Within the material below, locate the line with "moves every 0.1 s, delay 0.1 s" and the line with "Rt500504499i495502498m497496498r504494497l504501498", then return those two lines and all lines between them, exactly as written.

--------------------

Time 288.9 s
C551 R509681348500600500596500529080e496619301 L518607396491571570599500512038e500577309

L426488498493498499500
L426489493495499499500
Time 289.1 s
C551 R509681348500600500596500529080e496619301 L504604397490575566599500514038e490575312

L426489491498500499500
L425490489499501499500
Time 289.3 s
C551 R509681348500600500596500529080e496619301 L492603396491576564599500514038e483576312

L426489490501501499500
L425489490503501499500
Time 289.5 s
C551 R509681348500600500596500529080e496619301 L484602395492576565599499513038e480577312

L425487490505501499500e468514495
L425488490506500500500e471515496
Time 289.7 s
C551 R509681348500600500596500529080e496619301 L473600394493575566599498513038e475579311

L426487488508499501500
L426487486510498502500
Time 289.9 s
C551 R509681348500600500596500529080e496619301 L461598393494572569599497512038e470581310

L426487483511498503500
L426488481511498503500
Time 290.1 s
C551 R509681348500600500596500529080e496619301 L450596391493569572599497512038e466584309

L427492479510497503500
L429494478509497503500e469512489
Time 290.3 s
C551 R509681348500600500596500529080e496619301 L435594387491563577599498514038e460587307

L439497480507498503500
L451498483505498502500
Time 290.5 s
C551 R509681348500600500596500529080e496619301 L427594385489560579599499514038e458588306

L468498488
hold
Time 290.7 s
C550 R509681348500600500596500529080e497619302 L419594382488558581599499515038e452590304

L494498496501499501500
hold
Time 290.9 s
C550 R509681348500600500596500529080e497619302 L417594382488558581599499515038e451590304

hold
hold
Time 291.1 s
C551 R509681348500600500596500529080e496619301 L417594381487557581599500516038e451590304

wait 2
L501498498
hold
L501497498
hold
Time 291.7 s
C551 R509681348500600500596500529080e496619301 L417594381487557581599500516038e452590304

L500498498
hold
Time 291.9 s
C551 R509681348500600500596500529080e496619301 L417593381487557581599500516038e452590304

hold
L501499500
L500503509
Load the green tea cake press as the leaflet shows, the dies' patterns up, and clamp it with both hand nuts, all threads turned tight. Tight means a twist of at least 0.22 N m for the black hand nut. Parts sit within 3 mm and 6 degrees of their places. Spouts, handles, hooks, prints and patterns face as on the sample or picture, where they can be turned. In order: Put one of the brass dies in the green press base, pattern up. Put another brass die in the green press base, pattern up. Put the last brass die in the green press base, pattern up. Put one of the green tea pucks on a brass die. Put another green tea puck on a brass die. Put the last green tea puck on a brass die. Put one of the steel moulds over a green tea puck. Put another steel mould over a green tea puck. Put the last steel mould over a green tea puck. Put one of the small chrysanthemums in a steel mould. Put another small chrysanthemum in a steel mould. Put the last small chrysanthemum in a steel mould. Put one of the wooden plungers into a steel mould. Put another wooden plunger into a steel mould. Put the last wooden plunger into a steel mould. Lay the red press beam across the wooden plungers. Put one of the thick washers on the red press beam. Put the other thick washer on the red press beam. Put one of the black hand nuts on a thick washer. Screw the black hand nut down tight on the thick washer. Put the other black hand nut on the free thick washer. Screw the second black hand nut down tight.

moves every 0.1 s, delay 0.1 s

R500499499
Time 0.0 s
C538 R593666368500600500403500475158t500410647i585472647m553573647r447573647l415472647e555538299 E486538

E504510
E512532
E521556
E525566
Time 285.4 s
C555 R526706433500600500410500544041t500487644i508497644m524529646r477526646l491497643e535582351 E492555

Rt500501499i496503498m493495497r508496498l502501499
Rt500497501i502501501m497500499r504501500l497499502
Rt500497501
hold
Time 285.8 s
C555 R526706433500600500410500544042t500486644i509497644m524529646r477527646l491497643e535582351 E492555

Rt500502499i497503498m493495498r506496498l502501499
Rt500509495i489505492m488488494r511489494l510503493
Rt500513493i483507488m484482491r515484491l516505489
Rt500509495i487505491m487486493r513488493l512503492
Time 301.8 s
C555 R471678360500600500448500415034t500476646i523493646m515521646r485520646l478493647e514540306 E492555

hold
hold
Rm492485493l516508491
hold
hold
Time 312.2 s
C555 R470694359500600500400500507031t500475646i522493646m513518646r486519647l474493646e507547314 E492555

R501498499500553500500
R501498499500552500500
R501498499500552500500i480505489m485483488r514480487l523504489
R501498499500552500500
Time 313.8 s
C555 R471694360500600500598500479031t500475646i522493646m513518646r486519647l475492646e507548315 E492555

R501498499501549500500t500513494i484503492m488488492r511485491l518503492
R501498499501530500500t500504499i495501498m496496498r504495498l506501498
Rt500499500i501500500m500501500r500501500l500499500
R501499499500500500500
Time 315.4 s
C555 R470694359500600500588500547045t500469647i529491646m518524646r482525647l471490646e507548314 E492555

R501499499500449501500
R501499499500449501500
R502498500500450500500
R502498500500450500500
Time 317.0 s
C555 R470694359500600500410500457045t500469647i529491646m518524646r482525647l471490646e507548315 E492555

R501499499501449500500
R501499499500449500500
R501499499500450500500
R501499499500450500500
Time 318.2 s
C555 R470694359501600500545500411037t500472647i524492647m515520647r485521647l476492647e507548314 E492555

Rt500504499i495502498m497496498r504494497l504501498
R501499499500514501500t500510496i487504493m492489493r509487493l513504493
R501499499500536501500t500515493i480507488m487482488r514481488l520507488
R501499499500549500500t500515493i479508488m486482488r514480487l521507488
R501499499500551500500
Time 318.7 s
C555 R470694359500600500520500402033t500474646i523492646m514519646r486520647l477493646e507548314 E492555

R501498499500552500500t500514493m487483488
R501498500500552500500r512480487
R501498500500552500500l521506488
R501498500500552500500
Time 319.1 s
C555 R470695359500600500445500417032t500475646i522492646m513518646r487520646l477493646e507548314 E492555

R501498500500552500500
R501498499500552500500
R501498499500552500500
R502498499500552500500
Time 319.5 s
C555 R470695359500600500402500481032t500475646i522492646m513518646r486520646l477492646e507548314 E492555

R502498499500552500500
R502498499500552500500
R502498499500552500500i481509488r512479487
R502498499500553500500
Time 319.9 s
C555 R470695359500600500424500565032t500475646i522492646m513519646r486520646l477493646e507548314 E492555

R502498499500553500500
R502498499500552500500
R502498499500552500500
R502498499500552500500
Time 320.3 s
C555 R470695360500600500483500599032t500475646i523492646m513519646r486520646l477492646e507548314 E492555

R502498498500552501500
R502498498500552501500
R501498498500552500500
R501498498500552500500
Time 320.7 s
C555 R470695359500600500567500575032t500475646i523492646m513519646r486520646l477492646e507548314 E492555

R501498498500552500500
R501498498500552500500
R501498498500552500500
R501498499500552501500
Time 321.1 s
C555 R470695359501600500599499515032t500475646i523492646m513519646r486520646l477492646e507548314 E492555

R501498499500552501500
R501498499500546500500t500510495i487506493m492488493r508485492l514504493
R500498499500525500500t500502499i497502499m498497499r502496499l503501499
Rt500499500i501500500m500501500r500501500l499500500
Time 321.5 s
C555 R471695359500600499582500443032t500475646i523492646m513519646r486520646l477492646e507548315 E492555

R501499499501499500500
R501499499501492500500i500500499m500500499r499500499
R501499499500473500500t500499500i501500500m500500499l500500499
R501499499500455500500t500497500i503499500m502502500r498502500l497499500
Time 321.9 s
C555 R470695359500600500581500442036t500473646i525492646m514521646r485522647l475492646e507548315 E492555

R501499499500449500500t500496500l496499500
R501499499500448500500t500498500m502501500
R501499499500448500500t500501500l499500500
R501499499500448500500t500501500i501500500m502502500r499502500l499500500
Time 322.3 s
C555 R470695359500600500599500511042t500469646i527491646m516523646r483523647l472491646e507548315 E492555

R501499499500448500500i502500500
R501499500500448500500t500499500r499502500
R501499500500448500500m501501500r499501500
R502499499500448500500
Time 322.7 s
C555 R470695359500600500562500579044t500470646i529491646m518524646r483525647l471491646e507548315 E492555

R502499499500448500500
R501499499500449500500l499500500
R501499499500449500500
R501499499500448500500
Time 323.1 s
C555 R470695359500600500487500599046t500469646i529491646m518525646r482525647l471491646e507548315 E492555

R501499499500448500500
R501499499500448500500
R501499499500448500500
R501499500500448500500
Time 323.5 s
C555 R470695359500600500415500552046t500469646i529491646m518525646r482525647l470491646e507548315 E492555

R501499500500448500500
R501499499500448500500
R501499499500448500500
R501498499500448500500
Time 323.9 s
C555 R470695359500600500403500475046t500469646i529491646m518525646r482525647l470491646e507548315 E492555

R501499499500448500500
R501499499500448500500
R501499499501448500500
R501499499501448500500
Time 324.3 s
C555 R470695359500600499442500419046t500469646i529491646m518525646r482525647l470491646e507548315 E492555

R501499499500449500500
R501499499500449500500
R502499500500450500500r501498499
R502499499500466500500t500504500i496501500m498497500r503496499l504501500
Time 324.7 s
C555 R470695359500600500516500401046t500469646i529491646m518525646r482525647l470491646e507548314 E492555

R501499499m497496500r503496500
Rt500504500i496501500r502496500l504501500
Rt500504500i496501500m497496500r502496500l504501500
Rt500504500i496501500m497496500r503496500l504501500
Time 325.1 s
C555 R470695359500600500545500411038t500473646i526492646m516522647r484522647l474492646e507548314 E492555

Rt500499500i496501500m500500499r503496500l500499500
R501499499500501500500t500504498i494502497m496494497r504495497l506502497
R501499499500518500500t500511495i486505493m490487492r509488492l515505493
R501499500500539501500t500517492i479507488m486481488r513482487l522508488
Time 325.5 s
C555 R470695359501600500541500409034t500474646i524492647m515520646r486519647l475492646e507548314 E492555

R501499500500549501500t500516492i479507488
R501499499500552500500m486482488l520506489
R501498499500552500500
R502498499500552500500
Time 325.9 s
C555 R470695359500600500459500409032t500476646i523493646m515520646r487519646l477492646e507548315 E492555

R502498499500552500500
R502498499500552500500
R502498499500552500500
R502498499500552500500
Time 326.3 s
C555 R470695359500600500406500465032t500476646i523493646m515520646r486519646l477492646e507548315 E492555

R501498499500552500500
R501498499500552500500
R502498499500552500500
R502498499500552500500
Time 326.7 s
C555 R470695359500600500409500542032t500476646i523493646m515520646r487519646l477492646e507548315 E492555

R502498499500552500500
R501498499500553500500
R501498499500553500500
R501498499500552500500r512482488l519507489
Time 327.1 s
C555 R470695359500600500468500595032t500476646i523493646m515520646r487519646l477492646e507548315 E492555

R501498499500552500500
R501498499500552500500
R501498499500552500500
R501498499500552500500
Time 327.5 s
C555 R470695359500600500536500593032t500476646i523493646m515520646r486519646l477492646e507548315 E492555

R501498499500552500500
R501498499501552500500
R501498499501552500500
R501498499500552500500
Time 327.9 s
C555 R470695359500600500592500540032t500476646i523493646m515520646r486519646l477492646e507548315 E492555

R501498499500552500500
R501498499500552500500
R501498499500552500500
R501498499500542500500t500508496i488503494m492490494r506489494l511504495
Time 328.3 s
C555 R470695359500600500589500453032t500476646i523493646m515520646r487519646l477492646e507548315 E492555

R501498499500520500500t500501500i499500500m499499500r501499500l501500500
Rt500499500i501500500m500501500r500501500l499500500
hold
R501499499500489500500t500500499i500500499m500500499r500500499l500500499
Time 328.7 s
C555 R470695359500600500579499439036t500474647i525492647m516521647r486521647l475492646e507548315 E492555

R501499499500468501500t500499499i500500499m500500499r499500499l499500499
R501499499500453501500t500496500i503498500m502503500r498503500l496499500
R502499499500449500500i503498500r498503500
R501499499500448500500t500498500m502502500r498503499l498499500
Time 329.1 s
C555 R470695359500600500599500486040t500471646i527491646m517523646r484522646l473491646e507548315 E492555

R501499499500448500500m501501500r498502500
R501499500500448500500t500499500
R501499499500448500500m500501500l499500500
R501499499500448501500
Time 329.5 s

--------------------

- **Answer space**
moves every 0.1 s, delay 0.1 s

R500499499
Time 0.0 s
C538 R593666368500600500403500475158t500410647i585472647m553573647r447573647l415472647e555538299 E486538

E504510
E512532
E521556
E525566
Time 285.4 s
C555 R526706433500600500410500544041t500487644i508497644m524529646r477526646l491497643e535582351 E492555

Rt500501499i496503498m493495497r508496498l502501499
Rt500497501i502501501m497500499r504501500l497499502
Rt500497501
hold
Time 285.8 s
C555 R526706433500600500410500544042t500486644i509497644m524529646r477527646l491497643e535582351 E492555

Rt500502499i497503498m493495498r506496498l502501499
Rt500509495i489505492m488488494r511489494l510503493
Rt500513493i483507488m484482491r515484491l516505489
Rt500509495i487505491m487486493r513488493l512503492
Time 301.8 s
C555 R471678360500600500448500415034t500476646i523493646m515521646r485520646l478493647e514540306 E492555

hold
hold
Rm492485493l516508491
hold
hold
Time 312.2 s
C555 R470694359500600500400500507031t500475646i522493646m513518646r486519647l474493646e507547314 E492555

R501498499500553500500
R501498499500552500500
R501498499500552500500i480505489m485483488r514480487l523504489
R501498499500552500500
Time 313.8 s
C555 R471694360500600500598500479031t500475646i522493646m513518646r486519647l475492646e507548315 E492555

R501498499501549500500t500513494i484503492m488488492r511485491l518503492
R501498499501530500500t500504499i495501498m496496498r504495498l506501498
Rt500499500i501500500m500501500r500501500l500499500
R501499499500500500500
Time 315.4 s
C555 R470694359500600500588500547045t500469647i529491646m518524646r482525647l471490646e507548314 E492555

R501499499500449501500
R501499499500449501500
R502498500500450500500
R502498500500450500500
Time 317.0 s
C555 R470694359500600500410500457045t500469647i529491646m518524646r482525647l471490646e507548315 E492555

R501499499501449500500
R501499499500449500500
R501499499500450500500
R501499499500450500500
Time 318.2 s
C555 R470694359501600500545500411037t500472647i524492647m515520647r485521647l476492647e507548314 E492555

Rt500504499i495502498m497496498r504494497l504501498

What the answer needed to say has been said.